Reilly, 59, will help Ruesselsheim, Germany-based Opel and its Vauxhall brand in the U.K. develop a long-term strategy while GM looks for a permanent head of its European business, the carmaker said today in a statement.

The executive ran Vauxhall in the late 1990s and led GM's European sales for less than a year before his appointment in 2002 to oversee GM Daewoo Auto & Technology Co. in South Korea. Reilly, who has led GM's international business since July, succeeds Carl-Peter Forster, who stepped down from the Opel post three days after GM decided on Nov. 3 to keep the division instead of selling it to Magna International Inc.

"Slashing costs will be Reilly's main assignment," said Ferdinand Dudenhoeffer, director of the Center for Automotive Research at the University of Duisburg-Essen in western Germany. "He has no choice but to step on the spending brakes."

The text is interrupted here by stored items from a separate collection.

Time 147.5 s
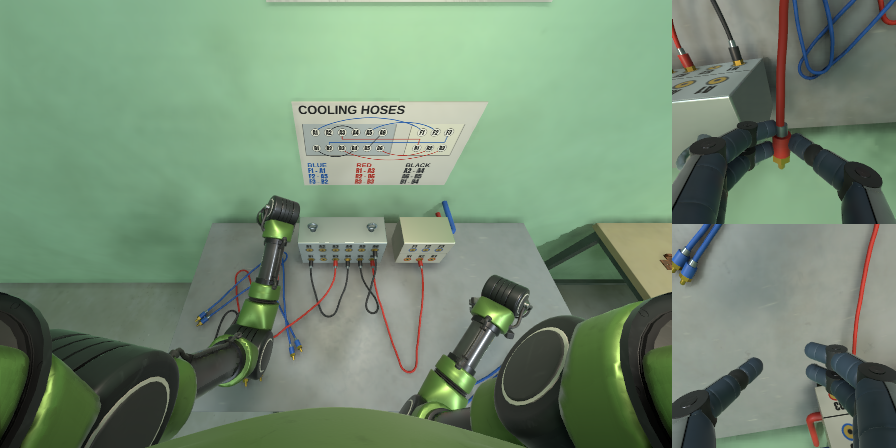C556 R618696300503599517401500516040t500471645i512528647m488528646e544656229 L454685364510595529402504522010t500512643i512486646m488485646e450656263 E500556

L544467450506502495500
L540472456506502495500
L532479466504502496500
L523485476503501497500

GM's board agreed to keep full ownership of Opel rather than proceed with the sale of a 55 percent stake to Aurora, Ontario-based Magna, Canada's largest car-parts maker, and Russian partner OAO Sberbank. The reversal angered Opel's unions as well as German politicians, who had lobbied for a transaction with Magna and pledged 4.5 billion euros ($6.7 billion) in government aid.

'Deep Experience'

"With his deep experience with the Opel and Vauxhall brands, Nick is well suited to lead this transition and to work toward the earliest possible normalization of the business," GM Chief Executive Officer Fritz Henderson said in the statement.

The search for Opel's new chief will take months rather than weeks, without stretching to "a lot of months," Henderson said at a news conference today in Ruesselsheim. The person should speak German and understand European markets, and doesn't have to be from an automaker, he said.

GM's main challenge in Europe is "rebuilding confidence and trust with the workforce and the communities in which we operate," Henderson said.